The two-week urgent GP referral target for suspected cancer has been missed for the first time since it came into effect, official figures have revealed.

The new figures published by NHS England spanned April to June 2018, and found that the time to treatment target scores for both GP referral and the cancer screening programme had hit an all-time low.

Charity leaders have said it’s ‘concerning’ that these results are being seen when winter pressures should have stopped.

In the latest quarter, 91.4% of patients with suspected cancer urgently referred by a GP were seen within 14 days.

This is the first time this figure has fallen below the 93% target, and represents the worst quarterly performance against this measure since records began in 2008/09.

The proportion of suspected cancer patients who started treatment within 62 days of being urgently referred by a GP also dropped from 82.3% last quarter to 80.8%, meaning that the 85% target has now been missed for the 18th consecutive quarter.

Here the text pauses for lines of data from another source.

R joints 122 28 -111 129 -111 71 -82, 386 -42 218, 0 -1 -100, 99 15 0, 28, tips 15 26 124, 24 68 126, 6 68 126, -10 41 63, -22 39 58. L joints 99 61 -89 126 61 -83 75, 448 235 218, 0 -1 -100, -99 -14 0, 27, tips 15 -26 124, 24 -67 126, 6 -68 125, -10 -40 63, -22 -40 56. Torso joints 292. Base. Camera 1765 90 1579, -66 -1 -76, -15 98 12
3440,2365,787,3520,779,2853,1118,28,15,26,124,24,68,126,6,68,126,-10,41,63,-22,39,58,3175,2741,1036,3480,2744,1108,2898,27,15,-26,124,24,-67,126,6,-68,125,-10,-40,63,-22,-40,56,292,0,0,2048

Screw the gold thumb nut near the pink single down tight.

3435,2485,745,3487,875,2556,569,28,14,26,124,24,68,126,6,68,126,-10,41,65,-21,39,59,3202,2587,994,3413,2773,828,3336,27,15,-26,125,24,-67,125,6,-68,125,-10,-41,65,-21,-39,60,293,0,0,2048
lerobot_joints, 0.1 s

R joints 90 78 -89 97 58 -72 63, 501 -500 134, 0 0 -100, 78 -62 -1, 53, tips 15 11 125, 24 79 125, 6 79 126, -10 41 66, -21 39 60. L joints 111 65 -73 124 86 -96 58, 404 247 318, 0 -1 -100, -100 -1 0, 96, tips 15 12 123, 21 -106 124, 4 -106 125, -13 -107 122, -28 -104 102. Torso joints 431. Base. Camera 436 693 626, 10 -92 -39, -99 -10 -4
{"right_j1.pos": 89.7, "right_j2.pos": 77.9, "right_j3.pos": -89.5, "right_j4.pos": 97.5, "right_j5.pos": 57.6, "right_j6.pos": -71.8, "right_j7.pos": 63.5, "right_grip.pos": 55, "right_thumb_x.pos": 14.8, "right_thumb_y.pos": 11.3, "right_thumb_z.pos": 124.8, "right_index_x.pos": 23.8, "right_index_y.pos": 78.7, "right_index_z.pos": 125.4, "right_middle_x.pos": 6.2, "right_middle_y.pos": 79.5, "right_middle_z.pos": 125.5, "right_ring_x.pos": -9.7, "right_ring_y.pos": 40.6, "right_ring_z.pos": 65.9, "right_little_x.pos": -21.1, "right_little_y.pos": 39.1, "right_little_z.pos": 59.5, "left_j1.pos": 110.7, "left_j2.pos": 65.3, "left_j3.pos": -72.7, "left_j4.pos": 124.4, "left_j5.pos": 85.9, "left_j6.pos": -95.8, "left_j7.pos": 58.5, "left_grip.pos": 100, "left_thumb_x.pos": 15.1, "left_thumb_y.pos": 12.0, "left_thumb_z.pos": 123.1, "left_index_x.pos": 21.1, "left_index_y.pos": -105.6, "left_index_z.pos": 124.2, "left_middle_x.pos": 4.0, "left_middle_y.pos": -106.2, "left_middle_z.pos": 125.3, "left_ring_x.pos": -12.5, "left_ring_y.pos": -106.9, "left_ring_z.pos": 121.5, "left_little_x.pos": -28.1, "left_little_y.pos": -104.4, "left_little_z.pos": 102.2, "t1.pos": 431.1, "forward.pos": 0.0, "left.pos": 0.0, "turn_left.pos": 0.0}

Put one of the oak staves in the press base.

The report also found that:

  • Of the patients referred by an NHS cancer screening programme, 88.6% started treatment within 62 days, below the target of 90% for the second consecutive quarter
  • Of the patients treated, 97.5% began first definitive cancer treatment within 31 days of receiving their diagnosis, up from 97.2% in the last quarter 
  • Of the people urgently referred for breast symptoms (where cancer was not initially suspected) 83.8% were seen within two weeks of referral, down from 92.3% in the last quarter

Senior policy fellow Tim Gardner, from the charity Health Foundation which analysed the figures, said: ‘This data suggests the health service’s capacity to diagnose and treat those patients promptly has not kept pace with need and the 14 day wait target from GP referral for suspected cancer to first outpatient appointment has been missed for a whole quarter for the first time since records began in 2008/09.

‘This is concerning at a time of the year when the NHS should have some respite from winter pressures, and there is a similar picture of longer waits for emergency care and planned surgery as demand exceeds capacity.’

Back in 2015, NICE released new guidance which told GPs to refer patients with suspected cancer at a lower risk threshold.